Bringing the servlet container under our control as we did with 5.0 (with
initial work in 4.10) allows us to tell people how to configure the servlet
container for security in a predictable manner, but it is still not *Solr* and
its configuration that's controlling it.
> Securing Solr (umbrella issue)
> ------------------------------
>
> Key: SOLR-7236
> URL: https://issues.apache.org/jira/browse/SOLR-7236
> Project: Solr
> Issue Type: New Feature
> Reporter: Jan Høydahl
> Labels: Security
>
> This is an umbrella issue for adding security to Solr. The discussion here
> should discuss real user needs and high-level strategy, before deciding on
> implementation details.
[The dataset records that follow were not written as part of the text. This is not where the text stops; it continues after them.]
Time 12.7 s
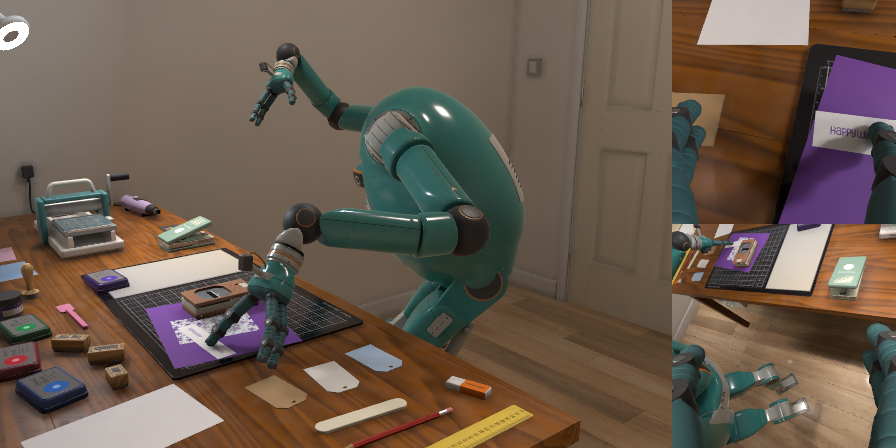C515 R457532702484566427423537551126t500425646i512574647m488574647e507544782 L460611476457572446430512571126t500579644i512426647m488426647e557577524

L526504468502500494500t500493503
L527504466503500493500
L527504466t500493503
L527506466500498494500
All work will be done in sub tasks and linked issues.
> Solr has not traditionally concerned itself with security. And It has been a
> general view among the committers that it may be better to stay out of it to
> avoid "blood on our hands" in this mine-field. Still, Solr has lately seen
> SSL support, securing of ZK, and signing of jars, and discussions have begun
> about securing operations in Solr.
> Some of the topics to address are
> * User management (flat file, AD/LDAP etc)
> * Authentication (Admin UI, Admin and data/query operations. Tons of auth
> protocols: basic, digest, oauth, pki..)
> * Authorization (who can do what with what API, collection, doc)
> * Pluggability (no user's needs are equal)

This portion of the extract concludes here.